Advice for your one-to-one tuition programme

Written by: Susannah Hardyman | Published:
Photo: iStock

One-to-one tuition has always been an intervention used in schools, increasingly so since the introduction of the Pupil Premium Susannah Hardyman offers some best practice advice

One-to-one tuition is often described as the oldest form of teaching, dating back at least as far as Ancient Greece.

Yet this ancient practice has in recent years had a major resurgence, with an estimated one in four students now having a private tutor at some point during their secondary school career, according to the Sutton Trust.

Media stories abound of parents guarding their best tutor’s contact details fiercely, taking their tutors on holiday and paying hundreds of pounds for the very top so-called “super tutors”. All of this seems to be geared towards giving their children a competitive edge in today’s modern world.

Not surprisingly, the cost of tutoring and the growth in the industry has raised concerns that it is an expensive commodity available only to those that can afford it. This is putting those from disadvantaged backgrounds even further behind their better off peers.

In light of this, many schools have begun to seek out ways of making tutoring and all the benefits that one-to-one or small group support can bring available to a wider range of students. The Education Endowment Foundation’s Teaching and Learning Toolkit also highlights this as a potentially effective approach for closing the attainment gap.

Some are using their Pupil Premium funding to pay for private tutors through agencies, others are using in-house teachers or teaching assistants, and some have turned to charities and social enterprises offering tutoring programmes, often through structured volunteer models.

The evidence base for the benefits of tutoring is strong, but inevitably how the programme is structured and delivered can make a huge difference to its success.

I work for a charity that uses volunteer tutors to support schools and pupils and over the last few years we have built partnerships with more than 60 schools around the country. Drawing on reflections from our organisation’s development, as well as hearing many stories from schools about how they are using tutoring generally, I share here a few tips that I think lie at the heart of ensuring a tutoring programme runs successfully.

Target pupils carefully

One of the criticisms of private tutoring is that it is often not very focused. When I worked as a private tutor I encountered many pupils who clearly either did not need help as they were doing extremely well already, or who I came to far too late – by which point it was entirely unrealistic to think that in the time available they could make the progress required before their exams. Think carefully about who really needs the help and whom it is likely to benefit. Then make sure you are allowing enough time to work with them to have an impact.

Aim of the tutoring

What is the aim of the tutoring; where are you trying to get the pupils? I think tutoring works best when it is targeted at a very specific goal, be it a looming exam or to catch up on expected progress. Again, a criticism of the private tutoring industry is that parents sometime use tutors indefinitely, with the tutor becoming a “crutch” for the pupils rather than gearing them to be able to work independently or to support with a specific need and aim.
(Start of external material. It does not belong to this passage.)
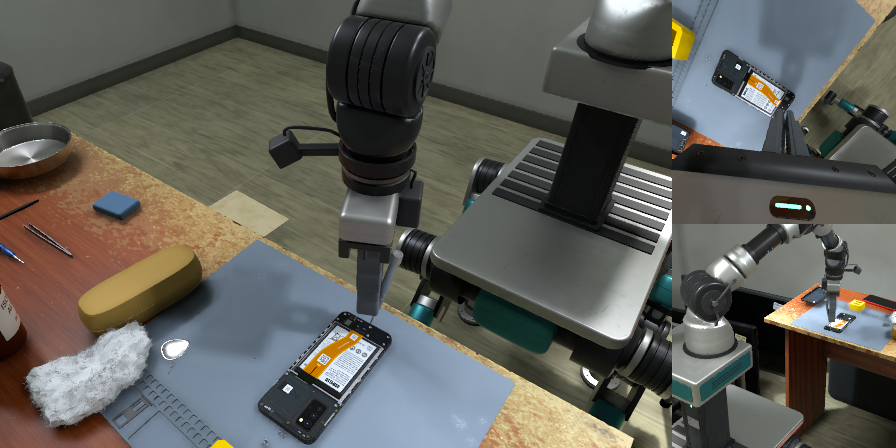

Communicating the goal to the pupils themselves is of course vital too, so that they understand the purpose of the tuition.

Engaging and enrolling pupils

So you have identified your target pupils and you know where you are aiming to get them, the next step is to engage them. How you do this can depend hugely on the age and motivation of the group of pupils and when the tutoring is taking place. It is really crucial that the pupils have bought into the idea of having a tutor, particularly if it is outside of regular school hours.

Explaining clearly to them why they have been selected, how it will benefit them, where you are trying to get them and incentivising them to attend in some way can all help.

Focusing on positive messages so they do not view being selected as something negative is of course important: “You’ve been selected because we really believe you have the potential to get these grades if you work hard”, is far more motivating than, “you’ve been selected because you’re falling behind”.

We have found that speaking to pupils beforehand, giving them a chance to ask questions and getting them to sign an agreement with their tutor or even to complete an application to be on the programme can all help ensure their commitment.

Even more valuable has been having pupils who took part in the programme previously come and share their success stories with the new cohort, to motivate them on a peer-to-peer level. Engagement doesn’t just happen at the beginning but has to be on-going – can you offer rewards or incentives for regular attendance or particular effort?

School-tutor relationship

This point will depend entirely on where you are sourcing your tutors from, but even assuming they are knowledgeable and experienced working with young people, giving the tutors some kind of training or briefing session on your context and your pupils can help them get things off to a really focused start.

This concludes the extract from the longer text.